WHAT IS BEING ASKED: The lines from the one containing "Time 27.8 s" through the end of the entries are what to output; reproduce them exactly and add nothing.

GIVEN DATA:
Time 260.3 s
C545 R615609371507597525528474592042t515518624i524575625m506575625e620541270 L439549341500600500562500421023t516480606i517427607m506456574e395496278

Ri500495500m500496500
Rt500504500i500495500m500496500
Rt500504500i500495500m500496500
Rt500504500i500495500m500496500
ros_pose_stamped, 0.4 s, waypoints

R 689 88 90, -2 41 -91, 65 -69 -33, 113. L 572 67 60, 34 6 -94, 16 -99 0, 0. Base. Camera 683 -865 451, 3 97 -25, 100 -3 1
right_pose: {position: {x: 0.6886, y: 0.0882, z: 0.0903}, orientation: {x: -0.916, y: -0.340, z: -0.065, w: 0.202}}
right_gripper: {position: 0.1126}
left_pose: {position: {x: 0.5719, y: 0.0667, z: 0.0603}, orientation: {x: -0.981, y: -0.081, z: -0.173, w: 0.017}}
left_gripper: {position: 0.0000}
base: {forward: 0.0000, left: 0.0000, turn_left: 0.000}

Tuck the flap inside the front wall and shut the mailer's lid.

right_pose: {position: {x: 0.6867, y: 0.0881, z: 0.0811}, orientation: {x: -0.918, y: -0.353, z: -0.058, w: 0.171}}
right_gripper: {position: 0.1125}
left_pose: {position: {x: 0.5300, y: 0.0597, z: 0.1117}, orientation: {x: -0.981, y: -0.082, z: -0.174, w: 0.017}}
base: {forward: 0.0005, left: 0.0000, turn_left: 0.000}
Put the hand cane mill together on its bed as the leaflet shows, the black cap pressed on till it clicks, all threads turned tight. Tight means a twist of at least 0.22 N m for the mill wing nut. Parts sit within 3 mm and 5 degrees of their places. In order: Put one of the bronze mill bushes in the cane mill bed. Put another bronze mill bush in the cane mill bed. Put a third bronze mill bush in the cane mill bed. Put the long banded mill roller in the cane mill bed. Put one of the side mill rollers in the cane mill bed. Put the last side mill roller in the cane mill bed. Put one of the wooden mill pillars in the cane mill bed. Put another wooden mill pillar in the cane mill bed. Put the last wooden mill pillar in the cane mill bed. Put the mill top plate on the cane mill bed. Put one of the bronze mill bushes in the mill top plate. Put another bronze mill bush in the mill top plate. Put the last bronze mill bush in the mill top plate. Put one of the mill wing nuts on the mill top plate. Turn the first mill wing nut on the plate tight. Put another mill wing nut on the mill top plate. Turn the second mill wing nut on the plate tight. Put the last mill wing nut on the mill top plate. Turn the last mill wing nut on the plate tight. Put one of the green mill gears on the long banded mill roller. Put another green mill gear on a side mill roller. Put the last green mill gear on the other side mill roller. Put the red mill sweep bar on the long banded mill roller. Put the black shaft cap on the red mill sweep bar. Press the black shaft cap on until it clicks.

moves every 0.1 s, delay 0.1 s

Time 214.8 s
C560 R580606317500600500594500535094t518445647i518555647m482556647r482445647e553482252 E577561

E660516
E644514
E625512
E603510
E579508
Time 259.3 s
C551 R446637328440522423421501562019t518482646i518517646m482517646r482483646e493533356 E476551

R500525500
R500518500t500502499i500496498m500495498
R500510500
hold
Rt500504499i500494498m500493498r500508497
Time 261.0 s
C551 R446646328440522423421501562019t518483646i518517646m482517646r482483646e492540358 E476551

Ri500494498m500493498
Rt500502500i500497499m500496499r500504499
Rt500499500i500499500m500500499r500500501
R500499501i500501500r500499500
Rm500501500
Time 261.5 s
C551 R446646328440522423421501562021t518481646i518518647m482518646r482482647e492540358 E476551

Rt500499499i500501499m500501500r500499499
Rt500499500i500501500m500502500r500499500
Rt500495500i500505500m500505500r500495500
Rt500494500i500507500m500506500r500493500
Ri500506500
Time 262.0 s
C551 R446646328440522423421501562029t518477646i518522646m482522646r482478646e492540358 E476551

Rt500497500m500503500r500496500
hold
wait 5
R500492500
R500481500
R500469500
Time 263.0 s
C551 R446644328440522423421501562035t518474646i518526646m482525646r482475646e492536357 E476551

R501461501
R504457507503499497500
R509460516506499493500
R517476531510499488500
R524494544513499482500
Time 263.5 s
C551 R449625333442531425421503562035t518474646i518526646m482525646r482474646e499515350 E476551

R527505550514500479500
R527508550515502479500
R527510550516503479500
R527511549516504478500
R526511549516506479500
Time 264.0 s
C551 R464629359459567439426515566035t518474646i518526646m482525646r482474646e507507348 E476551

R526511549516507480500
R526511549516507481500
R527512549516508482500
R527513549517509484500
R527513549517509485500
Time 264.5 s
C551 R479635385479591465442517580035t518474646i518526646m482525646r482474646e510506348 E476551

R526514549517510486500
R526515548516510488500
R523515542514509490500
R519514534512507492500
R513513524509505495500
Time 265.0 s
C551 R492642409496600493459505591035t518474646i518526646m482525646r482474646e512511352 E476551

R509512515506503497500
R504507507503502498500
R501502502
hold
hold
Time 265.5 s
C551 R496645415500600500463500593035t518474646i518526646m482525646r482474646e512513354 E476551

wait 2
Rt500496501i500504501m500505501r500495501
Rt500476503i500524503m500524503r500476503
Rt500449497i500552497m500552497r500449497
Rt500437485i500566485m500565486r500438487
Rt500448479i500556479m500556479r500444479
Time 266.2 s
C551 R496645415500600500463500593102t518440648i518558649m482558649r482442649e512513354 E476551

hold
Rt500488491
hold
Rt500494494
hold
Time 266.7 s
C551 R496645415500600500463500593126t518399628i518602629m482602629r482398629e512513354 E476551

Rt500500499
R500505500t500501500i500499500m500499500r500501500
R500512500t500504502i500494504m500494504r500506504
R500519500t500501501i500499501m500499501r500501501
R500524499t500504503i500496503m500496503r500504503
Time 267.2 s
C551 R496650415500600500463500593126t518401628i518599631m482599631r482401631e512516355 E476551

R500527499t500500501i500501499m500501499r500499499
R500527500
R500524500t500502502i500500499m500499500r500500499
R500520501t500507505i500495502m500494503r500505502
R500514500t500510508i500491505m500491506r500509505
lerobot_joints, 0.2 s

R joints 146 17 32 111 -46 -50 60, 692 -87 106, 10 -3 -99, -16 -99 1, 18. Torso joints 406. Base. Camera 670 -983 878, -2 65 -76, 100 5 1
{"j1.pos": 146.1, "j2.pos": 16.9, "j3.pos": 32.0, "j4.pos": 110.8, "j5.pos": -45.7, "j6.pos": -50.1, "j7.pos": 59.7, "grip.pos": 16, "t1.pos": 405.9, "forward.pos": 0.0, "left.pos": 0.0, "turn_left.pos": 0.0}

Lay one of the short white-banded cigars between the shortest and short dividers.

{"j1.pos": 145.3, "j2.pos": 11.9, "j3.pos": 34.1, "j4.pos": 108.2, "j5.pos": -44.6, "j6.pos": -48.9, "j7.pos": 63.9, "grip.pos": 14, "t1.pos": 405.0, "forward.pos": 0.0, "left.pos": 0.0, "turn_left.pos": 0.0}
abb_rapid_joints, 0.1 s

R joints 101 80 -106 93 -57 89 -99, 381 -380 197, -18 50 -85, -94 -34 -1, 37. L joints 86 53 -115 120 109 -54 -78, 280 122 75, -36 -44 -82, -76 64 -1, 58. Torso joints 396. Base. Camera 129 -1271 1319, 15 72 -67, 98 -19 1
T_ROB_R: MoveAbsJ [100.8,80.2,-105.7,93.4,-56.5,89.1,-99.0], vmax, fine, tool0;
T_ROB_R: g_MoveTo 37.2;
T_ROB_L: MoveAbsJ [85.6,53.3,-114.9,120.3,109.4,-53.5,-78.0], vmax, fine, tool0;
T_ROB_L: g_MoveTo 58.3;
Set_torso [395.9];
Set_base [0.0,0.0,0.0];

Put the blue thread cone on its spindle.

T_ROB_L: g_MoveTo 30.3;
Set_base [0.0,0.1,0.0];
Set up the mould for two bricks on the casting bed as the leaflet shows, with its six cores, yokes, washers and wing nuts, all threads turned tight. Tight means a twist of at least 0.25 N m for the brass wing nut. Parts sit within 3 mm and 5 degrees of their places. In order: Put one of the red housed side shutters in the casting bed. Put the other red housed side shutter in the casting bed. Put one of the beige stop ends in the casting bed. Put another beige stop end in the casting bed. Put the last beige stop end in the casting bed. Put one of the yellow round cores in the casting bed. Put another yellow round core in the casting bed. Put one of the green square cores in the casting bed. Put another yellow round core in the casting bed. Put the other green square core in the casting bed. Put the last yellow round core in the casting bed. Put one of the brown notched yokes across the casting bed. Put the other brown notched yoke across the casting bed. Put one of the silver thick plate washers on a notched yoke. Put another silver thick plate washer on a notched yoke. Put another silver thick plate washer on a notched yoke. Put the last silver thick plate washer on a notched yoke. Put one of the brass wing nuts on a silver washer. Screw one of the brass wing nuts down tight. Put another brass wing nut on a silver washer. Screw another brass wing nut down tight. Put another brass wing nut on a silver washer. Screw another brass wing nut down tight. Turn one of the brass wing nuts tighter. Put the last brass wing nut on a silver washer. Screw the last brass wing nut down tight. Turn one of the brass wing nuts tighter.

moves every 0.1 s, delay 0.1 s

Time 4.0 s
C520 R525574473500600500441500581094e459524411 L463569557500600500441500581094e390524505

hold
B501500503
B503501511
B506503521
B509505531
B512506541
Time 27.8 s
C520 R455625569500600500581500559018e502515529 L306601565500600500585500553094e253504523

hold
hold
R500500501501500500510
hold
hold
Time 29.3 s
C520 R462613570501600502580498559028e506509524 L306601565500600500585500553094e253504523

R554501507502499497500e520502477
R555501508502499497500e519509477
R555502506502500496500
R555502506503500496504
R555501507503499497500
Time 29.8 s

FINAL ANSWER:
Time 27.8 s
C520 R455625569500600500581500559018e502515529 L306601565500600500585500553094e253504523

hold
hold
R500500501501500500510
hold
hold
Time 29.3 s
C520 R462613570501600502580498559028e506509524 L306601565500600500585500553094e253504523

R554501507502499497500e520502477
R555501508502499497500e519509477
R555502506502500496500
R555502506503500496504
R555501507503499497500
Time 29.8 s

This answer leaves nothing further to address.